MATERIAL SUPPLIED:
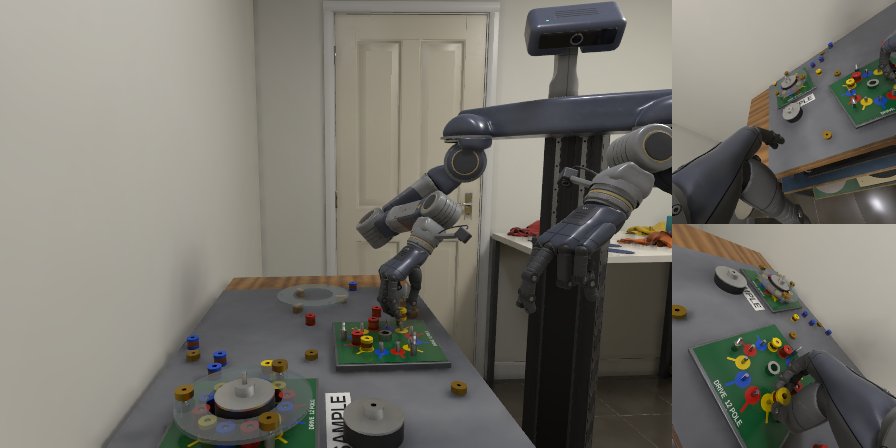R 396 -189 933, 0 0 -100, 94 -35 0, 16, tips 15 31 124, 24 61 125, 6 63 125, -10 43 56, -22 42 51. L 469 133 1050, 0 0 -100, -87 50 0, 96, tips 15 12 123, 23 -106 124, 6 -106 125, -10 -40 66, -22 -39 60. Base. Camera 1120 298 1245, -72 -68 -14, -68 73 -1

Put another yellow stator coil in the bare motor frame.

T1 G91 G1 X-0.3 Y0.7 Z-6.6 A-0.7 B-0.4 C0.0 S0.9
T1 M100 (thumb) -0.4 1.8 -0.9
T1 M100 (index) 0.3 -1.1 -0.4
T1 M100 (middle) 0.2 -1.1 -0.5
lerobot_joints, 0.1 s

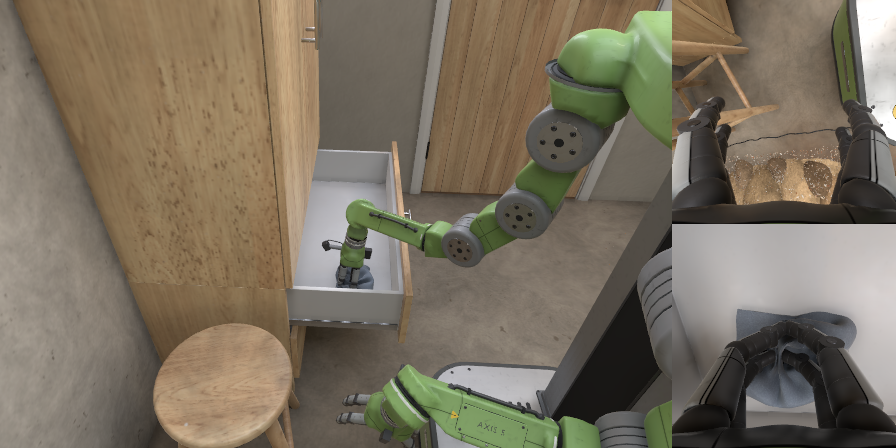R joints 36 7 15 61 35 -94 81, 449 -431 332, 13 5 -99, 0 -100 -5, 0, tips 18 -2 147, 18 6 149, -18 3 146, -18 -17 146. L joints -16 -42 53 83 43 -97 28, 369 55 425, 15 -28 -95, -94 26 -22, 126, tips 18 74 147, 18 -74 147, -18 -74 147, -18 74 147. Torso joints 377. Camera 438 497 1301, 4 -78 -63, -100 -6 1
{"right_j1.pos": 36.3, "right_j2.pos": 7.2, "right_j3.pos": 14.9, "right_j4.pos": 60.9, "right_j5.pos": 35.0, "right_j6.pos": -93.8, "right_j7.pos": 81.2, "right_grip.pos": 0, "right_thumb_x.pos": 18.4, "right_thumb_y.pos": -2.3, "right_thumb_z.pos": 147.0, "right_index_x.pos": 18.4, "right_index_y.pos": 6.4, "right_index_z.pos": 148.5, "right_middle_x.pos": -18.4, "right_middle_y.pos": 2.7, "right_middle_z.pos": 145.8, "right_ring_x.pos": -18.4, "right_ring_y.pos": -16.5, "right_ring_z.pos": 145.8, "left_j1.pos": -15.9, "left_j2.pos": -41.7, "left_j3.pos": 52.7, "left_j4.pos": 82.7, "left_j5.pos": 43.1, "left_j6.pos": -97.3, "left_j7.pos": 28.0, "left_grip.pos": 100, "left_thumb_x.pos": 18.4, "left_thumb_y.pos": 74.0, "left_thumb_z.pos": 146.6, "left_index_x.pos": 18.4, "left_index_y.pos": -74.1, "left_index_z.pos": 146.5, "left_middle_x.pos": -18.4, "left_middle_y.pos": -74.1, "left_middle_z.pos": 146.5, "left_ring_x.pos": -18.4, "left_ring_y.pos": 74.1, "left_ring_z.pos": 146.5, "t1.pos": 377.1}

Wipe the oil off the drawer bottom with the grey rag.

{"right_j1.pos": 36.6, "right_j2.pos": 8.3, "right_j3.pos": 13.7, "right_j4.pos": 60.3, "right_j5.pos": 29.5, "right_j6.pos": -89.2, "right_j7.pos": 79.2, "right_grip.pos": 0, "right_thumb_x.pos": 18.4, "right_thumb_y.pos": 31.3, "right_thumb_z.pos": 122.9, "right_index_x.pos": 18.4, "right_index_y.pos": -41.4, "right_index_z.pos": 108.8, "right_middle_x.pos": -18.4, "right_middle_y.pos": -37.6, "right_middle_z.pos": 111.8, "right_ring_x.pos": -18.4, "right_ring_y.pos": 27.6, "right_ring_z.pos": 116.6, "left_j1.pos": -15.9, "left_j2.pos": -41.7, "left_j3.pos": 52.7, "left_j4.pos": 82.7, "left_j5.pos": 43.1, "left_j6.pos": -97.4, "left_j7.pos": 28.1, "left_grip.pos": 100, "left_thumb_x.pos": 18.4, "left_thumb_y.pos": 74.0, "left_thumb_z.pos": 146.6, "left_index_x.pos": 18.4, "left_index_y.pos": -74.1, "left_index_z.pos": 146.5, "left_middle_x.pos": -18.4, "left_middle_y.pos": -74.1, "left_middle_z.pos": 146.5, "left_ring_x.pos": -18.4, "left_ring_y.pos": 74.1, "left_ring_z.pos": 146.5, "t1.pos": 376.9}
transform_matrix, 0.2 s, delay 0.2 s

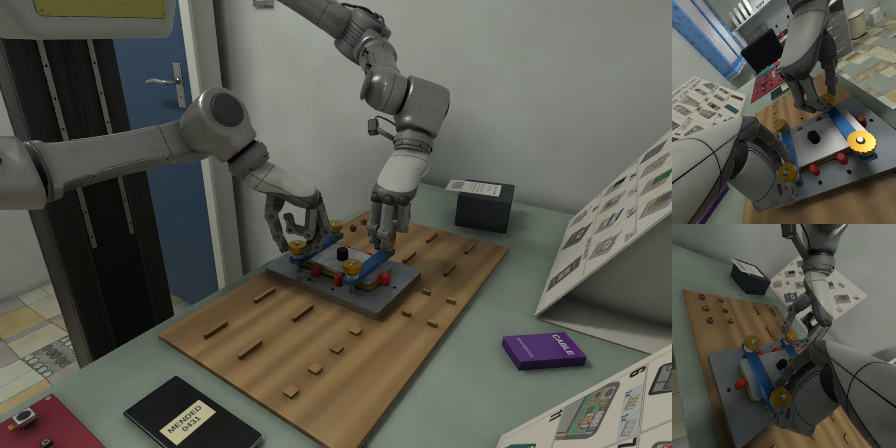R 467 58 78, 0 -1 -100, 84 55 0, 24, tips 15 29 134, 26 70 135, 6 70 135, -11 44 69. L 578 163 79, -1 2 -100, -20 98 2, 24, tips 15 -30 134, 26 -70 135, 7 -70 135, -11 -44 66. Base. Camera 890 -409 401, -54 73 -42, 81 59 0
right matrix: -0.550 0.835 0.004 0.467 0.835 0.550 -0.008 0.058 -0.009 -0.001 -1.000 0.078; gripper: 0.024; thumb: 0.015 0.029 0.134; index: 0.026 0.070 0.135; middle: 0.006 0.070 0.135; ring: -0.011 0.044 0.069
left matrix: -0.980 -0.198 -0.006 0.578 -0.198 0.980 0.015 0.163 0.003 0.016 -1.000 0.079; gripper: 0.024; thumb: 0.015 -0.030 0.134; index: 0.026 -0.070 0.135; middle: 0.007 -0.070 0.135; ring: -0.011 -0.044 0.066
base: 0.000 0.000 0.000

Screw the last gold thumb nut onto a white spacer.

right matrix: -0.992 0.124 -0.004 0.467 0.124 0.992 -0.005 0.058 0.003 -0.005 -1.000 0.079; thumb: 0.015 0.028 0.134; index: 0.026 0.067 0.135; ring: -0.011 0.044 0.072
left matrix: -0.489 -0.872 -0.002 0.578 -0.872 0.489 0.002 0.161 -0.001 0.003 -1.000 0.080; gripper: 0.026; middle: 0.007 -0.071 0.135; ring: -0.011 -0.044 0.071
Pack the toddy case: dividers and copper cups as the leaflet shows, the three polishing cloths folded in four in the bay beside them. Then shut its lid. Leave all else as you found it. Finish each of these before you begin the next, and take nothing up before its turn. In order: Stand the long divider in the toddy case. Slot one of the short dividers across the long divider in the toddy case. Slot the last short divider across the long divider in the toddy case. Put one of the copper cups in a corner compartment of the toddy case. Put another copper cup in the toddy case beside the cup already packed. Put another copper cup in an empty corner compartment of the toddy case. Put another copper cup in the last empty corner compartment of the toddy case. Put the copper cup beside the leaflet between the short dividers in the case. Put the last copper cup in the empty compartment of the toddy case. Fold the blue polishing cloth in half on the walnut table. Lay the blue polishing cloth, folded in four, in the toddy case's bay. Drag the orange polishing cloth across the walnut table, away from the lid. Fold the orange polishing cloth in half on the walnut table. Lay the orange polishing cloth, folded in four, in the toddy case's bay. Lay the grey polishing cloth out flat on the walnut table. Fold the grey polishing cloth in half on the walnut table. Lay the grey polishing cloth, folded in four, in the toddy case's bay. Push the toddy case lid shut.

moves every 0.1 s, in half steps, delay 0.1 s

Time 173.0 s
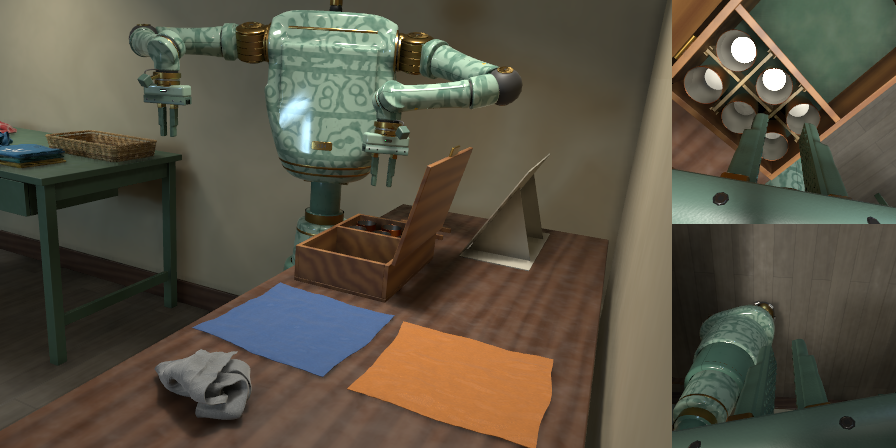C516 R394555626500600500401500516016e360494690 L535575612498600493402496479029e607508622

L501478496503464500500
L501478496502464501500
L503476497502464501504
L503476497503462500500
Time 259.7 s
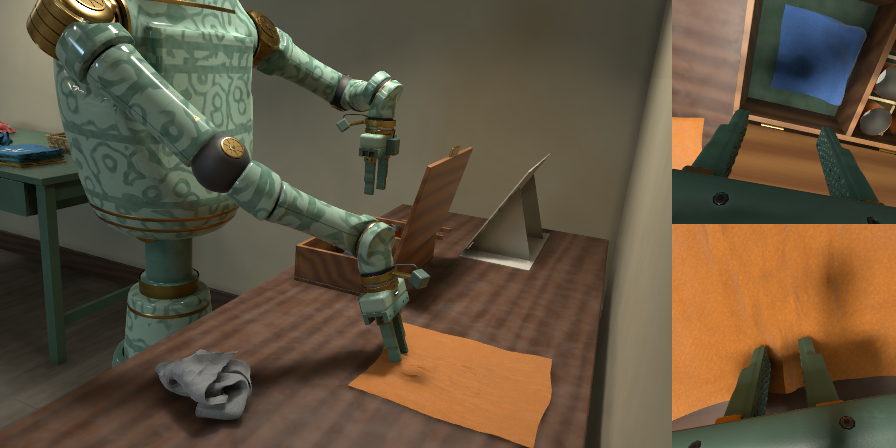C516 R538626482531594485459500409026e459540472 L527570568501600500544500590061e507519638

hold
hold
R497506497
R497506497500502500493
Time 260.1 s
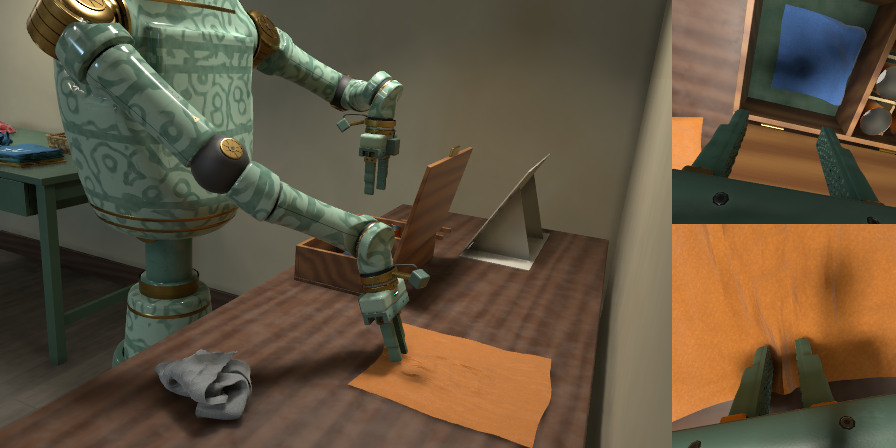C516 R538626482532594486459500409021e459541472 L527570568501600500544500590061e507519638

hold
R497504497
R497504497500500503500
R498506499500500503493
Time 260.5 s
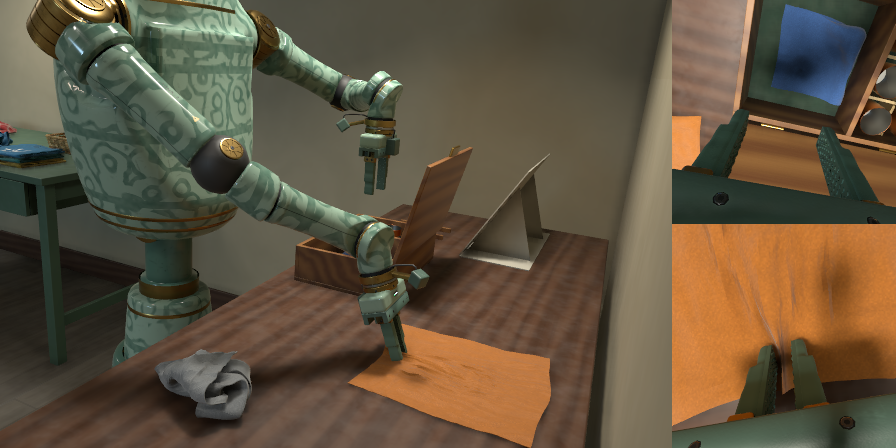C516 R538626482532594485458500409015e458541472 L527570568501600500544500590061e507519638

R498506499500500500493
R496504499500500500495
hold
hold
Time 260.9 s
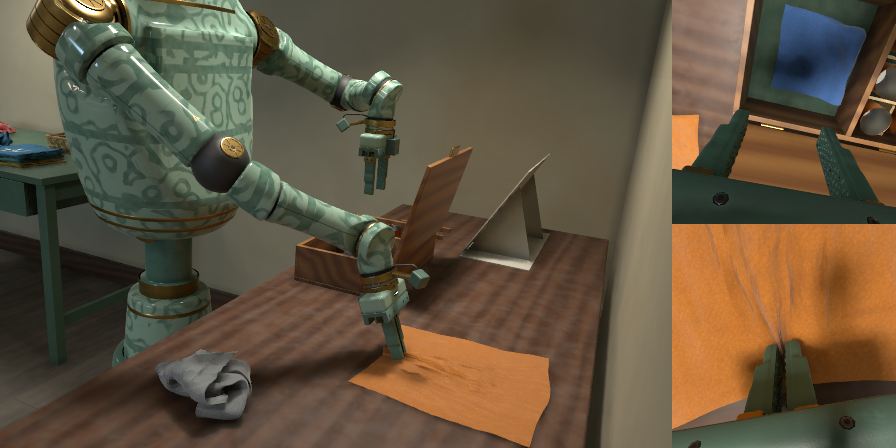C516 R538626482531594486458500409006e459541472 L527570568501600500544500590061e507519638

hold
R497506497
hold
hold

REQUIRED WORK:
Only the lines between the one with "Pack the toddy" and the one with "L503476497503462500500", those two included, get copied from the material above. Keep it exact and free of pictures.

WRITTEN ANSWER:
Pack the toddy case: dividers and copper cups as the leaflet shows, the three polishing cloths folded in four in the bay beside them. Then shut its lid. Leave all else as you found it. Finish each of these before you begin the next, and take nothing up before its turn. In order: Stand the long divider in the toddy case. Slot one of the short dividers across the long divider in the toddy case. Slot the last short divider across the long divider in the toddy case. Put one of the copper cups in a corner compartment of the toddy case. Put another copper cup in the toddy case beside the cup already packed. Put another copper cup in an empty corner compartment of the toddy case. Put another copper cup in the last empty corner compartment of the toddy case. Put the copper cup beside the leaflet between the short dividers in the case. Put the last copper cup in the empty compartment of the toddy case. Fold the blue polishing cloth in half on the walnut table. Lay the blue polishing cloth, folded in four, in the toddy case's bay. Drag the orange polishing cloth across the walnut table, away from the lid. Fold the orange polishing cloth in half on the walnut table. Lay the orange polishing cloth, folded in four, in the toddy case's bay. Lay the grey polishing cloth out flat on the walnut table. Fold the grey polishing cloth in half on the walnut table. Lay the grey polishing cloth, folded in four, in the toddy case's bay. Push the toddy case lid shut.

moves every 0.1 s, in half steps, delay 0.1 s

Time 173.0 s
C516 R394555626500600500401500516016e360494690 L535575612498600493402496479029e607508622

L501478496503464500500
L501478496502464501500
L503476497502464501504
L503476497503462500500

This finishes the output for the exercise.